CAMINHOS MONACAIS
ROTA CISTERCIENSE
CONGREGA PADRES DA SERRA
José
Rodrigues Lima
O projecto da Rota Cisterciense do Alto Minho-Galiza em construção teve novo
impulso com adesão dos padres que exercem o ministério nas localidades do
itinerário cultural e místico.
Manifestaram expressiva parceria
Belmiro Amorim, pároco do Ermelo; Custódio Branco, pároco do Soajo; César
Maciel, pároco da Gavieira; Raul Fernandes, pároco de Parada do Monte e Manuel
Domingues, pároco de Fiães.
Na branda de Santo António do Vale
de Poldros concretizou-se uma sessão para estudar como levar avante a Rota
Cisterciense que liga o Mosteiro de Santa Maria do Ermelo (Arcos de Valdevez), ao
Mosteiro de Santa Maria de Fiães (Melgaço). Projectou-se, ainda, a Via
Cisterciense com carácter transfronteiriço, rumando em terras da Galiza pelo
antigo Mosteiro de Santa Maria da Franqueira (Caniça), Mosteiro de Santa Maria
de São Clódio (Leiro), atingindo a grande abadia de Santa Maria de Osseira, na
província de Orense, onde se sente o acolhimento.
“No acolhimento dos pobres e
peregrinos ponham-se especial cuidado e solicitude” (…) (Regra de São Bento –
cap III).
É de sublinhar que todos os
mosteiros referenciados têm fundação no século XII.
Para além de outros objectivos,
como sejam a revitalização do património material e imaterial tendo também um
olhar humanista e místico, pretendeu-se assinalar os cinquenta anos da
proclamação de São Bento Padroeiro da Europa, concretizada pelo Papa Paulo VI
em 24 de Outubro de 1964.
“É com toda a razão que São Bento
é louvado como missionário da Paz, formador da unidade, mestre da cultura e,
principalmente grande promotor da vida cristã e organizador da vida monástica
ocidental.
Com a cruz, as letras e o arado
por si mesmo e pela acção dos seus filhos atraiu à civilização cristã muitos
povos. (…)”
São Bernardo de Claraval,
carismático monge, alma da Europa cristã do século XII, conselheiro de papas,
reis e senhores, foi um dos impulsionadores da devoção mariana.

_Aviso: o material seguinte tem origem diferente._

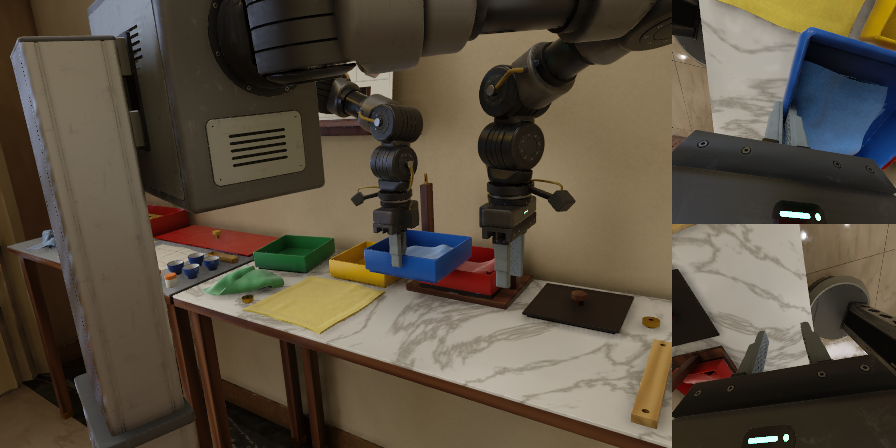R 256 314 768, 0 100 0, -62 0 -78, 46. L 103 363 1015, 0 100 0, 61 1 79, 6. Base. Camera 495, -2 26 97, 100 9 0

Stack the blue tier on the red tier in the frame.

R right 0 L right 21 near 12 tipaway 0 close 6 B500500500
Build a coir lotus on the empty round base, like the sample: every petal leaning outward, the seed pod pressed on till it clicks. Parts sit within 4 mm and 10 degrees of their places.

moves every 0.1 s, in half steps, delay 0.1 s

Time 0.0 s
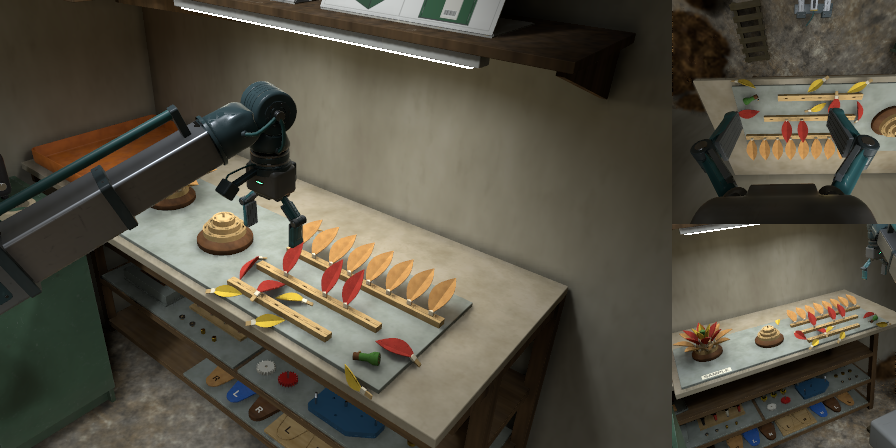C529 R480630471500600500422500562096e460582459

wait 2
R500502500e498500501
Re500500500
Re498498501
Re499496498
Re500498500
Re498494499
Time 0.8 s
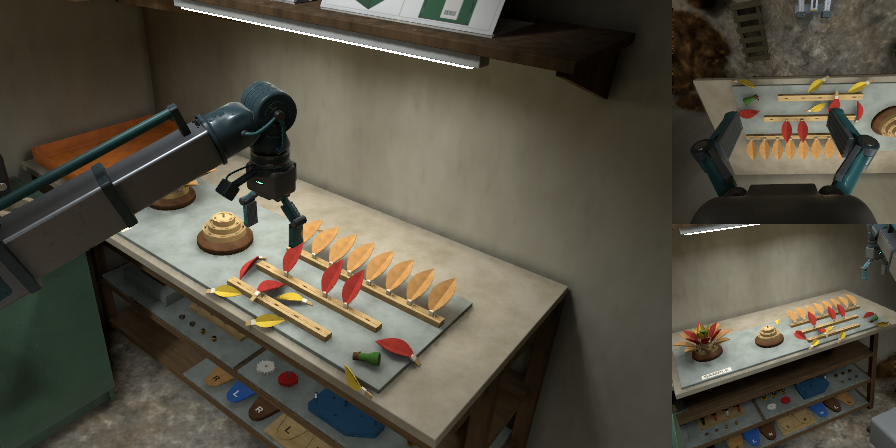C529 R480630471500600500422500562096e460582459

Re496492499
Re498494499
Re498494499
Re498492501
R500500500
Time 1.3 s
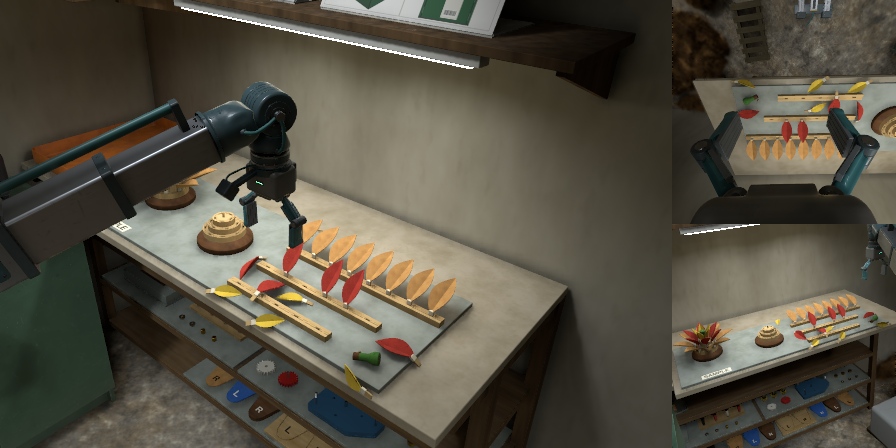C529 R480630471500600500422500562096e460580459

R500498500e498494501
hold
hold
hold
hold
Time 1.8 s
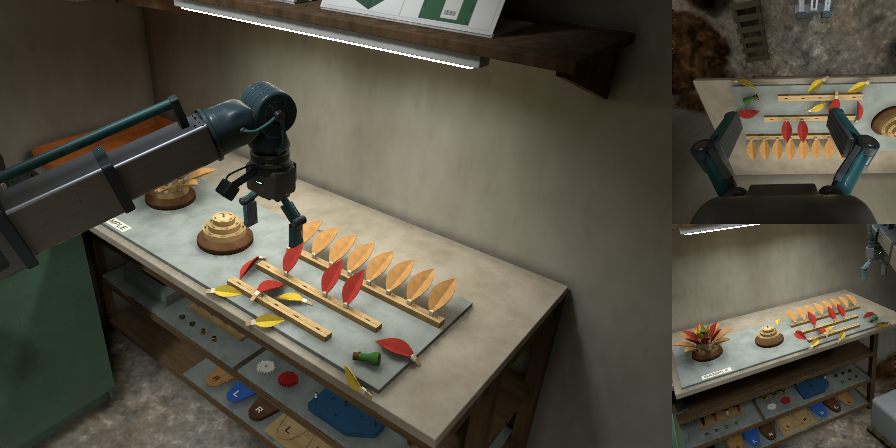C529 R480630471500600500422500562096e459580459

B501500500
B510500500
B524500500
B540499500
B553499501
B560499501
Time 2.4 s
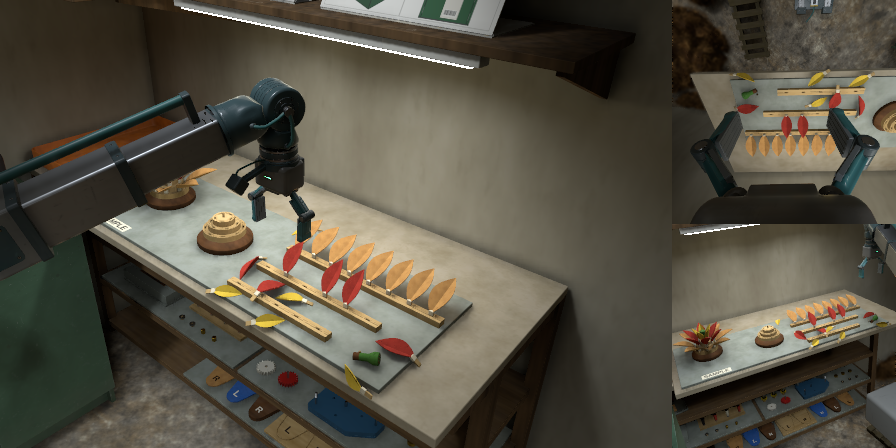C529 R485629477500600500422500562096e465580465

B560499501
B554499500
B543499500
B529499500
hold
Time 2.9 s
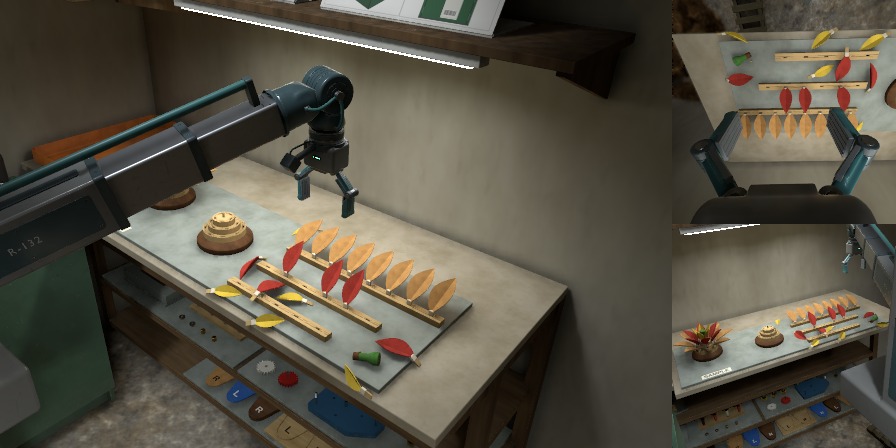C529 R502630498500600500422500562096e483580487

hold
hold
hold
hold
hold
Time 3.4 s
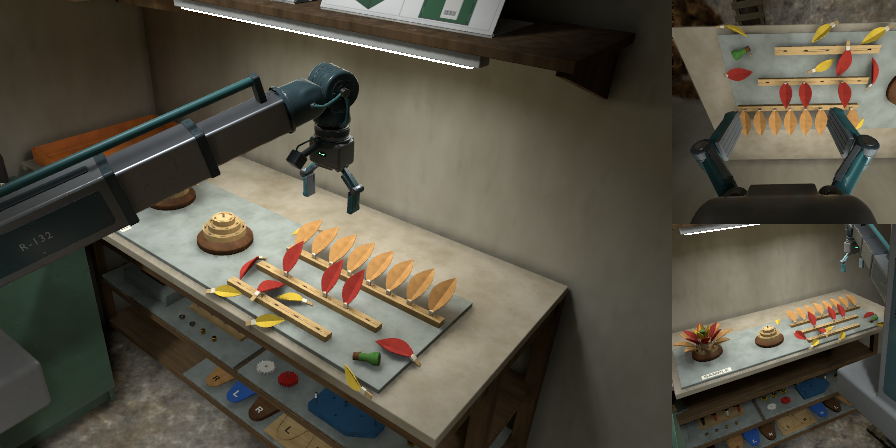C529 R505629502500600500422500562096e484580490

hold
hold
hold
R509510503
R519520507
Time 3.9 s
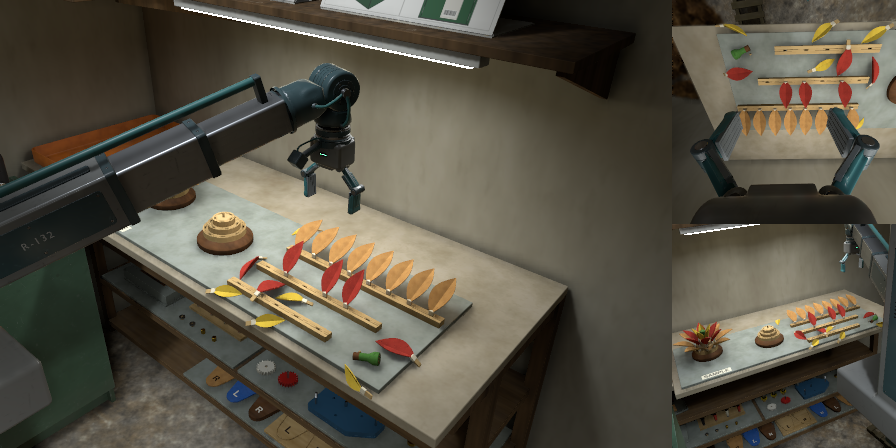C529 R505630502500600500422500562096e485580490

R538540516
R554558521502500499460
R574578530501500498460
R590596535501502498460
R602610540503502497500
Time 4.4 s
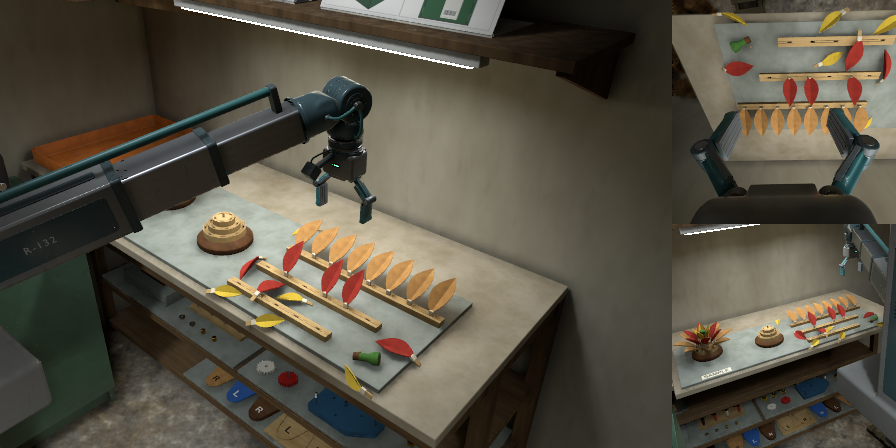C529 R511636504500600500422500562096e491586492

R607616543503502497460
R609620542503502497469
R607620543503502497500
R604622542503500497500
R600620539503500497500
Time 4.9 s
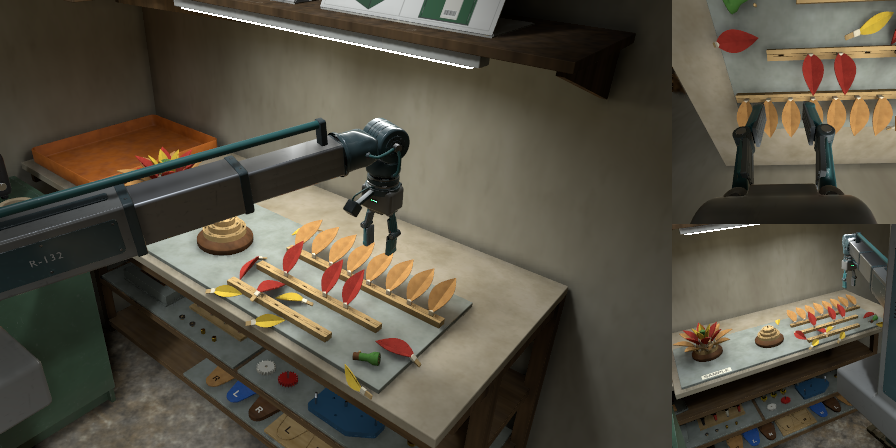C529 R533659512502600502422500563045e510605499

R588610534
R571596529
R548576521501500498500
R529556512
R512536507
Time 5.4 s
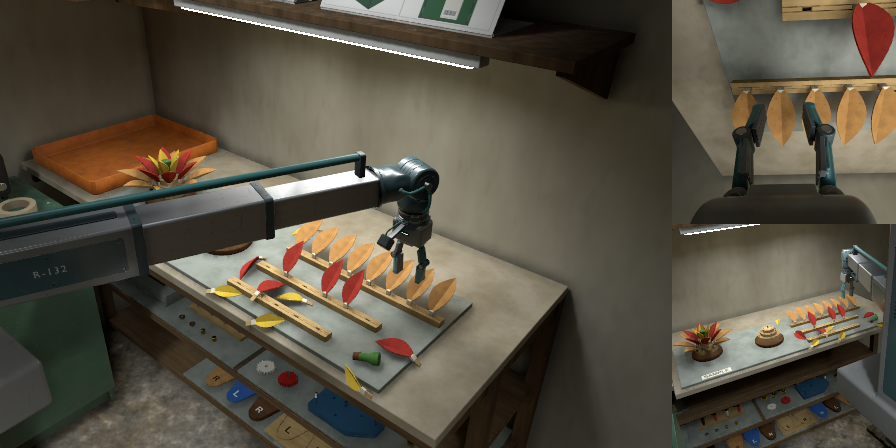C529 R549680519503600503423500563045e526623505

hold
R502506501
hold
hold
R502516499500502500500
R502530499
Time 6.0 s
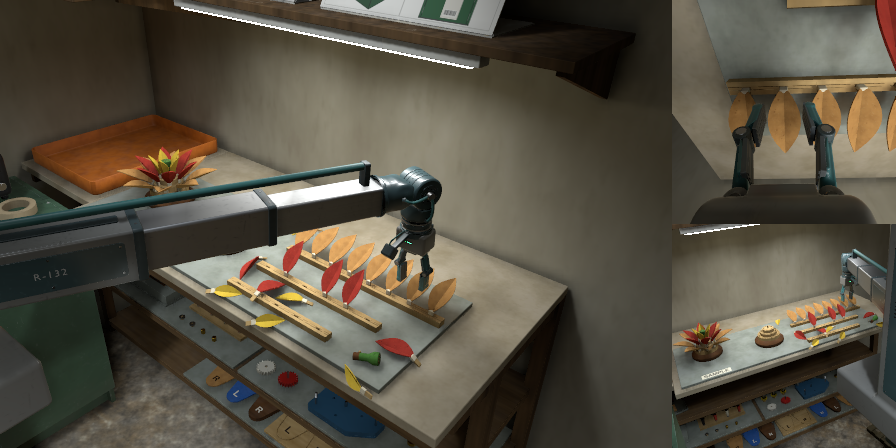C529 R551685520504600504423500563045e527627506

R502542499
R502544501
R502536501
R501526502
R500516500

A influência da Abadia de São
Bernardo de Claraval é fulcral na expansão de nova ordem cisterciense.
VISITA DO ABASE DE
CLARAVAL
O Mosteiro de Santa Maria de
Fiães e o de Santa Maria do Ermelo receberam as visitas canónicas de D. Edme de
Saulieu, abade de Claraval, que se fazia acompanhar pelo secretário Fr. Claude
de Bronzeval, acontecimentos que ocorreram entre 20 e 27 de Janeiro de 1533.
“Devido a ser inverno e a temer
falta de segurança no percurso directo de Ermelo a Fiães a comitiva que tinha
vindo de Ponte da Barca a Ermelo voltou pelo Vale e Arcos de Valdevez, seguindo
por Choças, Extremo, Barbeita, Melgaço e Fiães.
A ligação directa entre ambos os
mosteiros menos temerosa para quem estava habituado aos caminhos da serra, era
de Ermelo por Soajo a Adrão e Miradouro e dali em alternativa pela Peneda ou
pelo Cando, Branda da Aveleira a Lamas de Mouro” (Bernardo Pintor, 1981).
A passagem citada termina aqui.